Businesses succeed with great ideas. But great ideas are hard to come by, at least great ideas that can achieve expected results. It turns out that the majority of business ideas simply never pan out or actually result in a negative impact rather than a positive one.

Data scientists from Stitch Fix recently pulled together some statistics and research about why business ideas frequently fail and how organizations can improve.

Research, particularly done by Stefan Thomke at Harvard Business School, found many examples of companies with poor track records when introducing new business ideas:

  • Microsoft said that only about one-third of their new business ideas produce a positive impact.
  • Google said that only about 4 percent of their ideas resulted in positive impact.
  • Booking.com had success only about 10 percent of the time.

Identifying good ideas from bad ones early on is very difficult. The Stitch Fix authors wrote that “the problem is that many businesses behave as complex systems which cannot be understood by studying its components in isolation. Customers, competitors, partners, market force—each can adjust in response to the intervention in ways that are not observable from simple models of the components.”

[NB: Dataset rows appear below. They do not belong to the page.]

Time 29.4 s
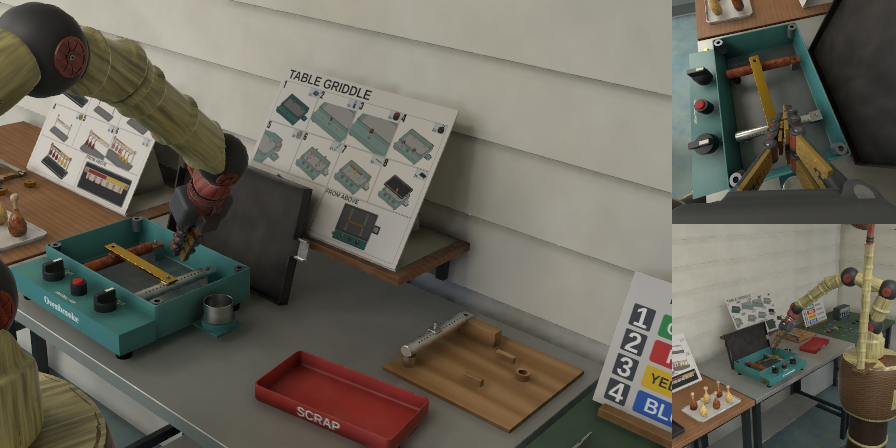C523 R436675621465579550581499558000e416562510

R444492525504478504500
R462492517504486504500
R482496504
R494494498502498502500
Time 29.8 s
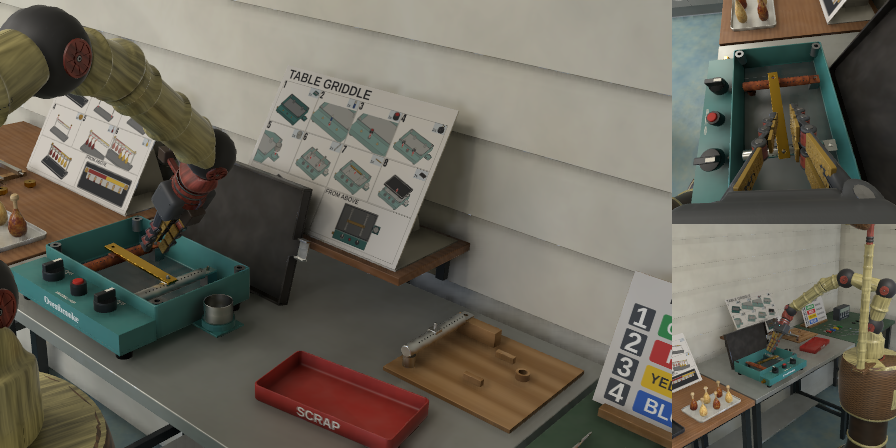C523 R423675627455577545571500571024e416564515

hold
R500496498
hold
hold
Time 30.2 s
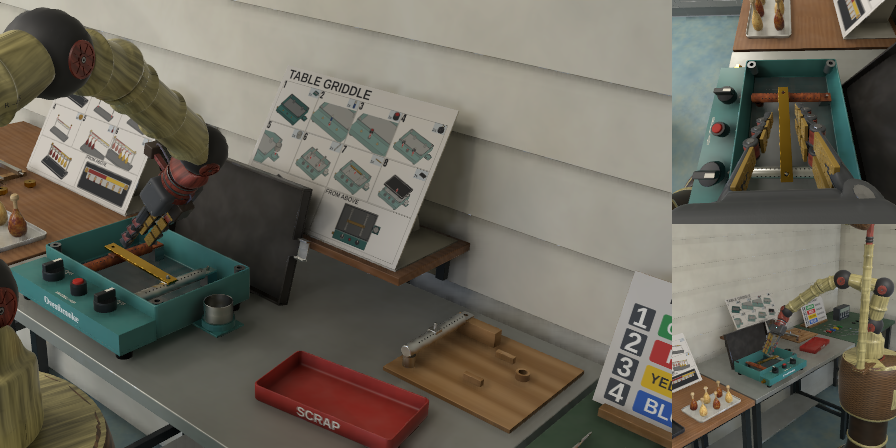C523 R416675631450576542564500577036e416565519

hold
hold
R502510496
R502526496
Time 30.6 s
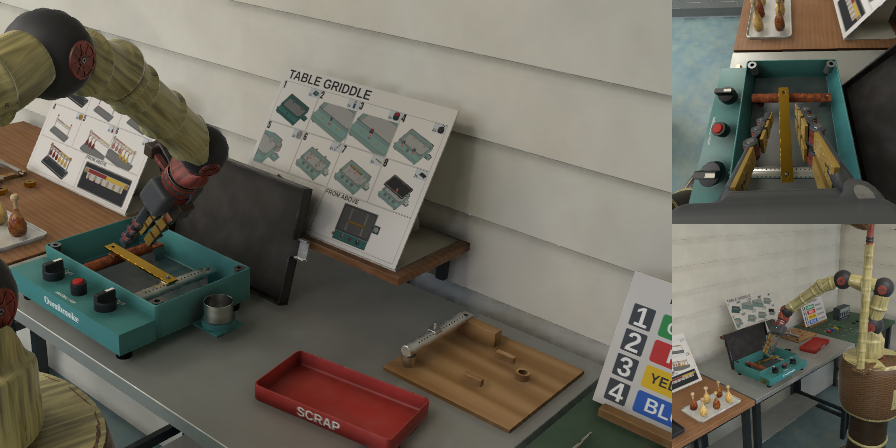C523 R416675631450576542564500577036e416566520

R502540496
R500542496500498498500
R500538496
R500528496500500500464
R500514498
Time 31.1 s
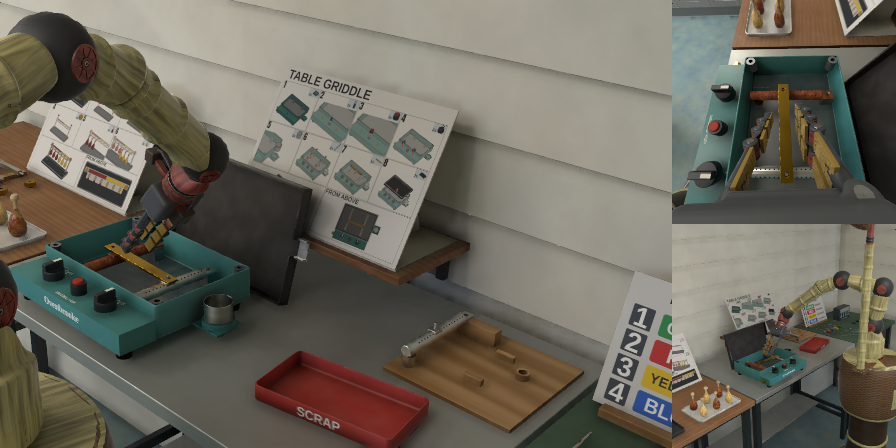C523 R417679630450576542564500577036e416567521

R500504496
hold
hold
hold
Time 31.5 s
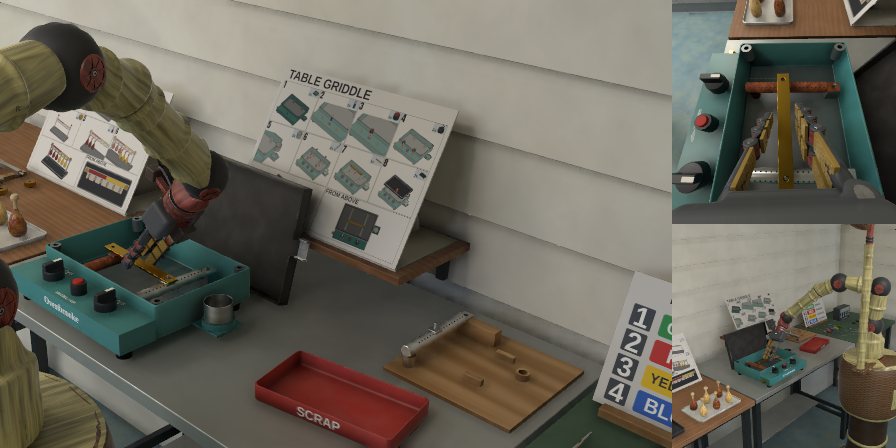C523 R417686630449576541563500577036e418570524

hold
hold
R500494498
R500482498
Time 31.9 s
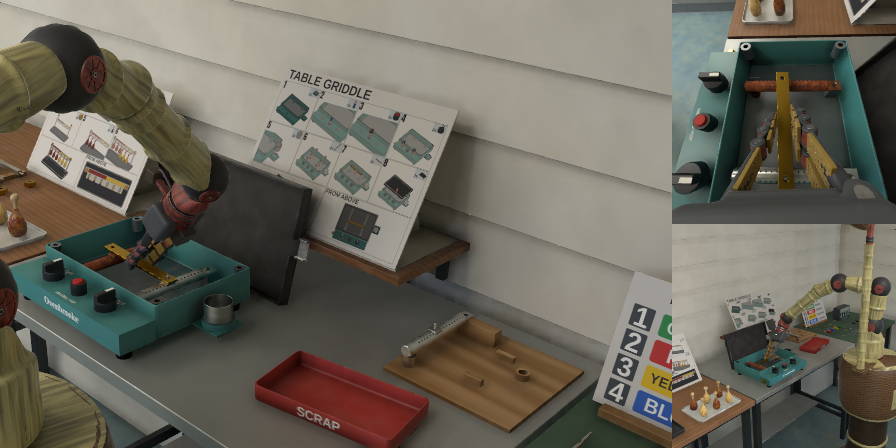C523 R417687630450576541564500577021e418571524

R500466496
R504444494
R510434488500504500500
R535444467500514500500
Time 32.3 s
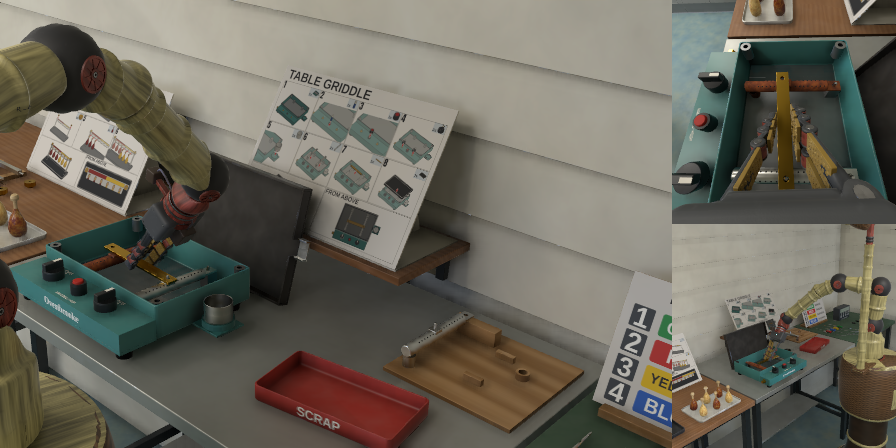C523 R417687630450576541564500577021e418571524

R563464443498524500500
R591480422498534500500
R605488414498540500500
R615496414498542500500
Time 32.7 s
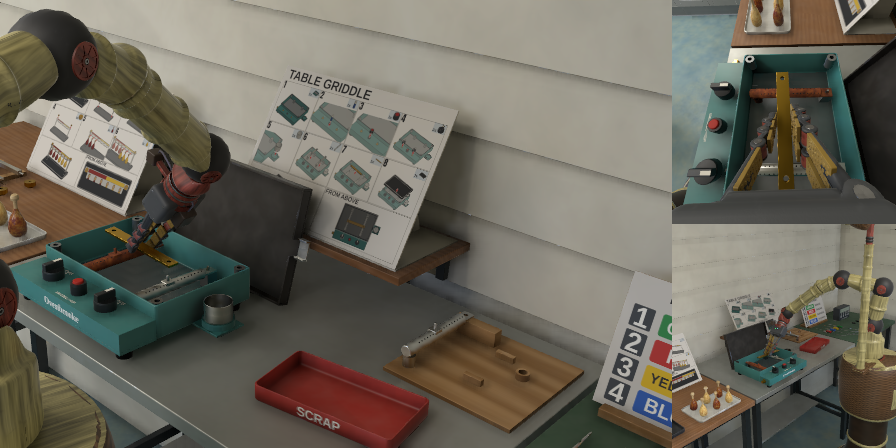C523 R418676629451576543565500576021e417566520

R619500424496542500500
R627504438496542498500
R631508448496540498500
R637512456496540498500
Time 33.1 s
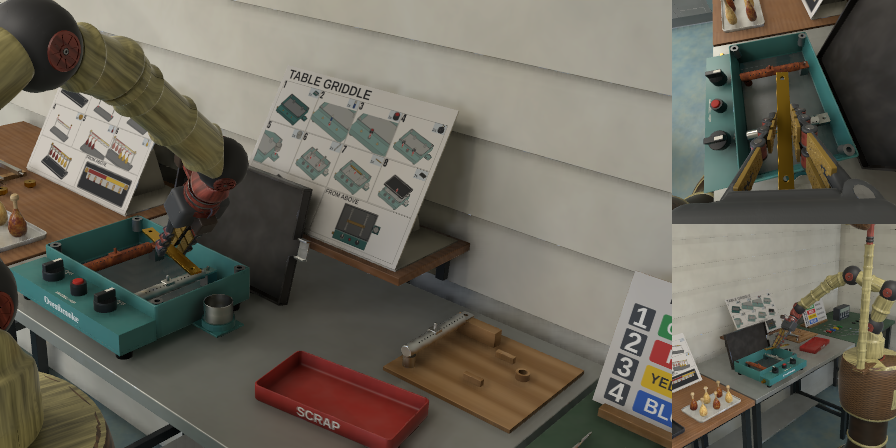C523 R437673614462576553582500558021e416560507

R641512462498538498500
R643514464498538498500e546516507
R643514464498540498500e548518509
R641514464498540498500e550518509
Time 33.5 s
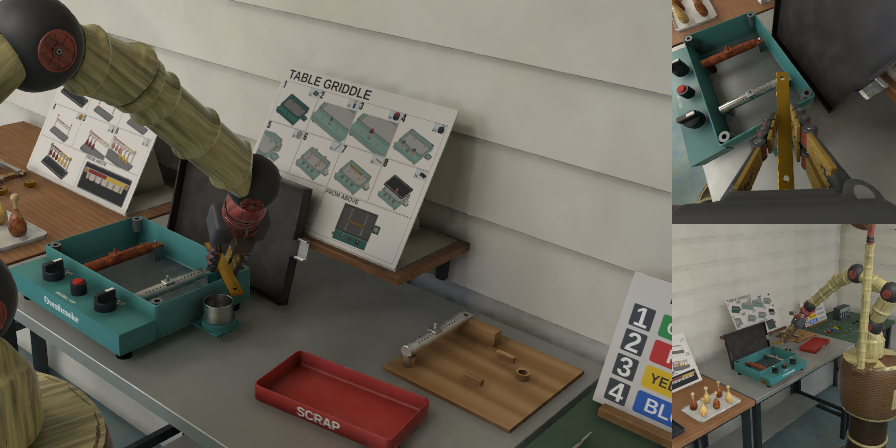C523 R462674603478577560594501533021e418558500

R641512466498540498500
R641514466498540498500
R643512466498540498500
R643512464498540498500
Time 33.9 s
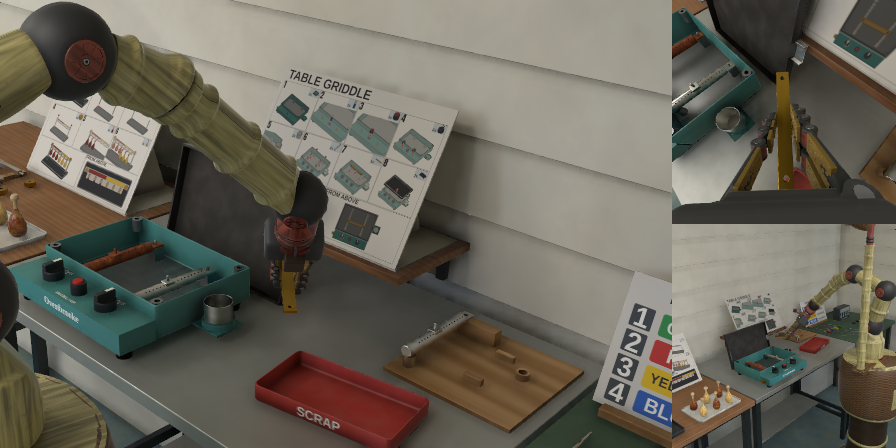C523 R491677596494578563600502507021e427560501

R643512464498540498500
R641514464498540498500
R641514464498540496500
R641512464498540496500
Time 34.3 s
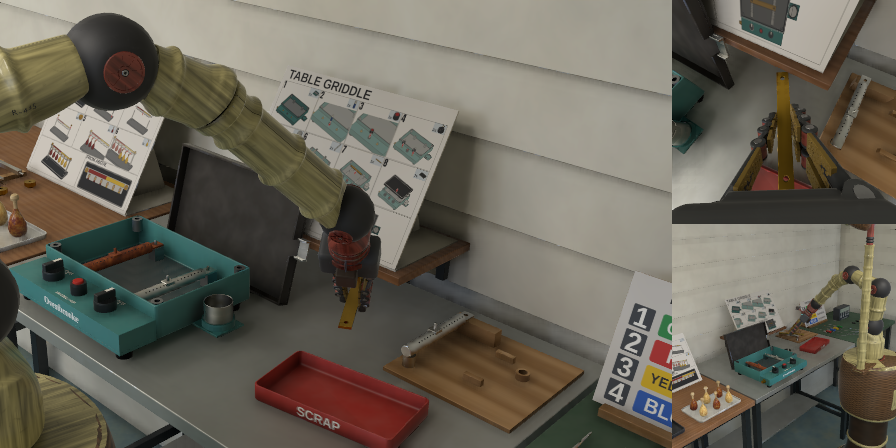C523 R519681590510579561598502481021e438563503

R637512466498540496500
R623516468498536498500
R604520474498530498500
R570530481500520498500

A first step in improving odds of getting a winning business idea is to set up metrics that can measure the performance before and after the business idea is applied. That seems simple enough, but it turns out that many businesses never make an attempt to do it. Without metrics it’s hard to judge what the effect of the idea actually was.

How to be more successful with business ideas? The solution proposed by Thomke focuses on frequent experimentation. Try rolling out the idea to only a small subset of all customers. If the inital test proves successful, expand its reach, otherwise tweek the idea still on a small scale to improve results, or simply kill the idea and move on to something else. Thomke also suggests running lots of small limited rollouts to test many different ideas.

Thomke wrote that “the lesson is not merely that business experimentation can lead to better ways of doing things. It can also give companies the confidence to overturn wrongheaded conventional wisdom and the faulty business intuition that even seasoned executives can display. And smarter decision making ultimately leads to improved performance.”